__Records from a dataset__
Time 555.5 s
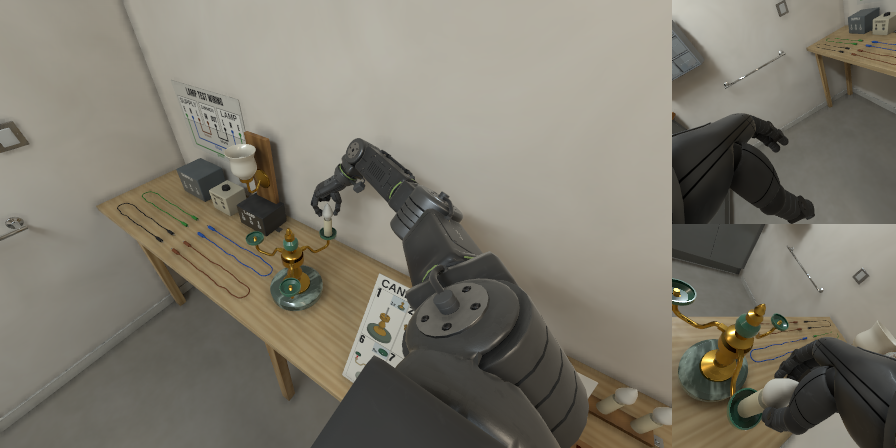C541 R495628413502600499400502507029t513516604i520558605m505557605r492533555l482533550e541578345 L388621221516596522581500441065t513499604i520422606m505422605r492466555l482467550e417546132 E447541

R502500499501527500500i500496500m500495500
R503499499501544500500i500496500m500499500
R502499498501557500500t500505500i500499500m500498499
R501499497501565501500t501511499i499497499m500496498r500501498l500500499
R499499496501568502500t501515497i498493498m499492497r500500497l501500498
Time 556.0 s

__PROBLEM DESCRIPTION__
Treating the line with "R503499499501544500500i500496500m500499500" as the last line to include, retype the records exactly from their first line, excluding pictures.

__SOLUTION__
Time 555.5 s
C541 R495628413502600499400502507029t513516604i520558605m505557605r492533555l482533550e541578345 L388621221516596522581500441065t513499604i520422606m505422605r492466555l482467550e417546132 E447541

R502500499501527500500i500496500m500495500
R503499499501544500500i500496500m500499500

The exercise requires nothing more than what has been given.